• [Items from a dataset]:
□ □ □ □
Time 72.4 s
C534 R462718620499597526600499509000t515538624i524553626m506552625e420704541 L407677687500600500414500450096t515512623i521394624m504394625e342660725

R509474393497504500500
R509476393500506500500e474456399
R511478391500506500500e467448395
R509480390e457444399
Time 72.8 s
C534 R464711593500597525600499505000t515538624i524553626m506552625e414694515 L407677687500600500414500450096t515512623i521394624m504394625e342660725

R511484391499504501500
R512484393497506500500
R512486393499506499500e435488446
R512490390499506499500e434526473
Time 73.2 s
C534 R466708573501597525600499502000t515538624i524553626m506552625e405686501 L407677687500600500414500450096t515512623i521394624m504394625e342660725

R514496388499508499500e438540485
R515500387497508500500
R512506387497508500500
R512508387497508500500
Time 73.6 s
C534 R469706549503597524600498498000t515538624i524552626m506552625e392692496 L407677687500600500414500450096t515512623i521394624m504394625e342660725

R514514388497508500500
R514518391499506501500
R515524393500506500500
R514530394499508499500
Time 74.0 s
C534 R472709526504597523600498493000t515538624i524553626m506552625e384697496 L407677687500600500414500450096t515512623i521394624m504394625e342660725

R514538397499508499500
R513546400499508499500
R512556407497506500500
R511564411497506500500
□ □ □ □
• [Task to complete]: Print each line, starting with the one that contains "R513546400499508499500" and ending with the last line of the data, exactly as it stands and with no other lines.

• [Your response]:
R513546400499508499500
R512556407497506500500
R511564411497506500500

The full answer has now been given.